5.1 ADJUSTMENTS FOR STOCK SPLITS AND SUBDIVISIONS. In the event the
Company should at any time or from time to time after the date of
issuance hereof fix a record date for the effectuation of a split or
subdivision of the outstanding shares of Common Stock or the
determination of holders of Common Stock entitled to receive a
dividend or other distribution payable in additional shares of
Common Stock or other securities or rights convertible into, or
entitling the holder thereof to receive directly or indirectly,
additional shares of Common Stock (hereinafter referred to as
"Common Stock Equivalents") without payment of any consideration by
such holder for the additional shares of Common Stock Equivalents
(including the additional shares of Common Stock issuable upon
conversion or exercise thereof), then, as of such record date (or
the date of such dividend distribution, split or subdivision if no
record date is fixed), the Conversion Price of this Note shall be
appropriately decreased so that the number of shares of Common Stock
issuable upon conversion of this Note shall be increased in
proportion to such increase of outstanding shares.

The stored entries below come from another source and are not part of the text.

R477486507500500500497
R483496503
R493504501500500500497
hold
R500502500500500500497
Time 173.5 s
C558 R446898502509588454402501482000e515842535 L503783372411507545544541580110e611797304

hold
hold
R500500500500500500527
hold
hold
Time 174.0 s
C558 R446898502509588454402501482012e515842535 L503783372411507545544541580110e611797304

5.2 ADJUSTMENTS FOR REVERSE STOCK SPLITS. If the numbers of shares of
Common Stock outstanding at any time after the date hereof is
decreased by a combination of the outstanding shares of Common
Stock, then, following the record date of such combination, the
Conversion Price for this Note shall be appropriately increased so
that the number of shares of Common Stock issuable on conversion
hereof shall be decreased in proportion to such decrease in
outstanding shares.
5.3 RESERVATION OF STOCK ISSUABLE UPON CONVERSION. The Company shall at
all times reserve and keep available out of its authorized but
unissued Common Stock solely for the purpose of effecting the
conversion of the Note such number of its shares of Common Stock as
shall from time to time be sufficient to effect the conversion of
the Note; and if at any time the number of authorized but unissued
shares of Common Stock shall not be sufficient to effect the
conversion of the entire outstanding principal amount of this Note,
in addition to such other remedies as shall be available to the
Holder of this Note, the Company will use its best efforts to take
such corporate action as may, in the opinion of its counsel, be
necessary to increase its authorized but unissued shares of Common
Stock to such number of shares as shall be sufficient for such
purposes. The Company hereby agrees to not pledge, restrict or
otherwise encumber the shares of Common Stock which have been
reserved for the conversion of the Note by Holder.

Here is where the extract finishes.